Tryptophan Residues from Cap Binding Slot in eIF4E Family Members: Their Contributions to Near-UV Circular Dichroism Spectra

Joanna Zuberek* and Agnieszka Stelmachowska

Division of Biophysics, Institute of Experimental Physics, Faculty of Physics, University of Warsaw, Warsaw, 02-089, Poland

*Corresponding Author:
Joanna Zuberek
Division of Biophysics, Institute of Experimental Physics
Faculty of Physics, University of Warsaw
Zwirki i Wigury 9302-089 Warsaw, Poland
Tel: +48225540781
Fax: +48225540771
E-mail: [email protected]

Received Date: June 22, 2017 Accepted Date: June 26, 2017 Published Date: June 30, 2017

Citation: Zuberek J, Stelmachowska A (2017) Tryptophan Residues from Cap Binding Slot in eIF4E Family Members: Their Contributions to Near-UV Circular Dichroism Spectra. J Phys Chem Biophys 7: 250. doi: 10.4172/2161-0398.1000250

Copyright: © 2017 Zuberek J, et al. This is an open-access article distributed under the terms of the Creative Commons Attribution License, which permits unrestricted use, distribution, and reproduction in any medium, provided the original author and source are credited.

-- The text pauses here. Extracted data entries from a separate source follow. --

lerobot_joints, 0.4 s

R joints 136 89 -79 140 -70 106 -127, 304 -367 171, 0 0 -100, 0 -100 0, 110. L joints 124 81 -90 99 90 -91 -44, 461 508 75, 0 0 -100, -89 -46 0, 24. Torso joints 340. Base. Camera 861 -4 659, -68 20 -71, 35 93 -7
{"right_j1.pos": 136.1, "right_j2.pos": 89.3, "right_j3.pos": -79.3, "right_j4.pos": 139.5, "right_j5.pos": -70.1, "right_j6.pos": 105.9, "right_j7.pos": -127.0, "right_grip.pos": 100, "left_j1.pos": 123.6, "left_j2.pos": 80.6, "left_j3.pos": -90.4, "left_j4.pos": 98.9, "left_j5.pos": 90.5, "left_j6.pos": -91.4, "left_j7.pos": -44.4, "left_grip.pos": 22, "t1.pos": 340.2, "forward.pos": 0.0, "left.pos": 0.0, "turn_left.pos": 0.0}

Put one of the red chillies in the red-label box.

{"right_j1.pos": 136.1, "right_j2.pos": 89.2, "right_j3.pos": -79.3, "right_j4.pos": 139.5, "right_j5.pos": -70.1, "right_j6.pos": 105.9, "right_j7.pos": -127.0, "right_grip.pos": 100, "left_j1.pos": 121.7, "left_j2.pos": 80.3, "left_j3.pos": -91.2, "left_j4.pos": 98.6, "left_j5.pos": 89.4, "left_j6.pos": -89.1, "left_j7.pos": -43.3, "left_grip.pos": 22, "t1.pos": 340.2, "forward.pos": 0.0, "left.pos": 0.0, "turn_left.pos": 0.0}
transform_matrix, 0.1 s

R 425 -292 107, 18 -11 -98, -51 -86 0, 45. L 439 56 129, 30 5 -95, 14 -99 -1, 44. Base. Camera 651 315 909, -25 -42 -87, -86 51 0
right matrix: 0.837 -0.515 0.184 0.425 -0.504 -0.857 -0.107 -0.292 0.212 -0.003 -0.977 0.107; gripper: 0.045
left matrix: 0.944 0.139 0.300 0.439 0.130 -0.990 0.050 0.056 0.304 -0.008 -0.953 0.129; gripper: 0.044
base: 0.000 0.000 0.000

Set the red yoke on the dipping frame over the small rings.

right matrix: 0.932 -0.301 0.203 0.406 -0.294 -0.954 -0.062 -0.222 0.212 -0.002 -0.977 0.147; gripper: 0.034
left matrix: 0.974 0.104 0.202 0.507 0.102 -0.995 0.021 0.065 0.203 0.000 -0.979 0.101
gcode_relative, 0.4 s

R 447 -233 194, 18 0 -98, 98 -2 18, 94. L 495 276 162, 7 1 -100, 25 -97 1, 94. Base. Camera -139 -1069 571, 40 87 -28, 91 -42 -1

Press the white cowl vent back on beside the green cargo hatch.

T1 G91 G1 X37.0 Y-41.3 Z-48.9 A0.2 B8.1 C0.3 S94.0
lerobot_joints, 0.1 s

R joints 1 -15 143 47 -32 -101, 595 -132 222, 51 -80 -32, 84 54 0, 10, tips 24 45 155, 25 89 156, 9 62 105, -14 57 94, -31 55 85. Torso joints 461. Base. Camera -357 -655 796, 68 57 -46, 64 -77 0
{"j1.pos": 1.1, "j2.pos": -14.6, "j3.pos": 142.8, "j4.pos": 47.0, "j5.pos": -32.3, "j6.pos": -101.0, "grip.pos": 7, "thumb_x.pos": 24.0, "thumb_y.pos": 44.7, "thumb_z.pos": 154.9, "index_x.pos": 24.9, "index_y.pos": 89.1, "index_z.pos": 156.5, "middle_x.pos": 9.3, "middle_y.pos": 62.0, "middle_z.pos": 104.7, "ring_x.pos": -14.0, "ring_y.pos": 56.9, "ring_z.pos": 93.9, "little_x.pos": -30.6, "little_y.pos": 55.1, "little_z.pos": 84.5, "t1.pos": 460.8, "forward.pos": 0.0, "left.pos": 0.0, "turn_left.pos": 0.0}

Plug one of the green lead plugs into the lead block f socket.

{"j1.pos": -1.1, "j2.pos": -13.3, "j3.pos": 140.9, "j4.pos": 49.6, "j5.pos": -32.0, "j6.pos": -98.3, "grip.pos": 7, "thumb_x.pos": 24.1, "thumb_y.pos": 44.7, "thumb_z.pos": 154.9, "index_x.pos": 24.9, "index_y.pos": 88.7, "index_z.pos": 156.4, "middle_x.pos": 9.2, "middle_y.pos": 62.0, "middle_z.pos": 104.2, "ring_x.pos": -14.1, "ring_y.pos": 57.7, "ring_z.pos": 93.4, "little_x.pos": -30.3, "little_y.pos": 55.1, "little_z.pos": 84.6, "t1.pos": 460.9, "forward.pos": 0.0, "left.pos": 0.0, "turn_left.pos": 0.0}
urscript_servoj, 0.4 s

eIF4E, a key factor in the cap-dependent translation initiation, binds cap structure at the 5’ end of mRNA by stacking interaction involving two of its eight conserved tryptophan residues. In this paper, we examined individual contributions of tryptophan residues to the near-UV Circular Dichroism spectra to identify structural similarities and differences in cap binding motif among members of eIF4E family. The near-UV CD spectrum of human eIF4E1a in its apo form, resulting mainly from 1Lb transition and dominated by two vibrionic bands, is conserved among eIF4Es. Based on comparison of CD spectra for eIF4E mutants, we showed that tryptophans involved in stacking interaction give strongest individual contributions, which allow identification of their different orientation with respect to the cap. This indicates that near-UV CD is a quick and powerful tool to analyse tryptophan conformation in eIF4E proteins, and their changes upon binding modified cap analogues.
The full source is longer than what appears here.